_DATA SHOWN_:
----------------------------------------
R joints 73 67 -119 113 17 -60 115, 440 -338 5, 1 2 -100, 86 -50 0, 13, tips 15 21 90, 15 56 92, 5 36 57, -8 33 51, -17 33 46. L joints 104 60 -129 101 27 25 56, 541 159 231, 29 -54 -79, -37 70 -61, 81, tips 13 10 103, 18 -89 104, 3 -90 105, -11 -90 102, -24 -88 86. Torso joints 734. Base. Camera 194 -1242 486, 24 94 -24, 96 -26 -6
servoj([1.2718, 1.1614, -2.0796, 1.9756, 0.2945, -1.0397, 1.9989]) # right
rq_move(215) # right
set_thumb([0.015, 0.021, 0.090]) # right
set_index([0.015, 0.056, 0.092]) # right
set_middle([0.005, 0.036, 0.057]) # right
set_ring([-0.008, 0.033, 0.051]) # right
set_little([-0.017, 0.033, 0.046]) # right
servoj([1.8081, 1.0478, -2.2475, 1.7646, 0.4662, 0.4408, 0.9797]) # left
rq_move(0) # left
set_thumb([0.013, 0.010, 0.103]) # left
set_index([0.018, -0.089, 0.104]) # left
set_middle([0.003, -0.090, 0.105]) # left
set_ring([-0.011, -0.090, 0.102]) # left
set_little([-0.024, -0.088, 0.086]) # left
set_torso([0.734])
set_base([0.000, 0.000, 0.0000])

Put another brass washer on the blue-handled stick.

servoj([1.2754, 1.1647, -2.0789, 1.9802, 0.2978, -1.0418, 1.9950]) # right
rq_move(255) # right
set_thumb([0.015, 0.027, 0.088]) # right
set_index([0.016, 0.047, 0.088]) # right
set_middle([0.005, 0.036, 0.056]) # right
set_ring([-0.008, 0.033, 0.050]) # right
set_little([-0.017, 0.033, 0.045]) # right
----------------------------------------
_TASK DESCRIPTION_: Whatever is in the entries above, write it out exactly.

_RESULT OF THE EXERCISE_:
R joints 73 67 -119 113 17 -60 115, 440 -338 5, 1 2 -100, 86 -50 0, 13, tips 15 21 90, 15 56 92, 5 36 57, -8 33 51, -17 33 46. L joints 104 60 -129 101 27 25 56, 541 159 231, 29 -54 -79, -37 70 -61, 81, tips 13 10 103, 18 -89 104, 3 -90 105, -11 -90 102, -24 -88 86. Torso joints 734. Base. Camera 194 -1242 486, 24 94 -24, 96 -26 -6
servoj([1.2718, 1.1614, -2.0796, 1.9756, 0.2945, -1.0397, 1.9989]) # right
rq_move(215) # right
set_thumb([0.015, 0.021, 0.090]) # right
set_index([0.015, 0.056, 0.092]) # right
set_middle([0.005, 0.036, 0.057]) # right
set_ring([-0.008, 0.033, 0.051]) # right
set_little([-0.017, 0.033, 0.046]) # right
servoj([1.8081, 1.0478, -2.2475, 1.7646, 0.4662, 0.4408, 0.9797]) # left
rq_move(0) # left
set_thumb([0.013, 0.010, 0.103]) # left
set_index([0.018, -0.089, 0.104]) # left
set_middle([0.003, -0.090, 0.105]) # left
set_ring([-0.011, -0.090, 0.102]) # left
set_little([-0.024, -0.088, 0.086]) # left
set_torso([0.734])
set_base([0.000, 0.000, 0.0000])

Put another brass washer on the blue-handled stick.

servoj([1.2754, 1.1647, -2.0789, 1.9802, 0.2978, -1.0418, 1.9950]) # right
rq_move(255) # right
set_thumb([0.015, 0.027, 0.088]) # right
set_index([0.016, 0.047, 0.088]) # right
set_middle([0.005, 0.036, 0.056]) # right
set_ring([-0.008, 0.033, 0.050]) # right
set_little([-0.017, 0.033, 0.045]) # right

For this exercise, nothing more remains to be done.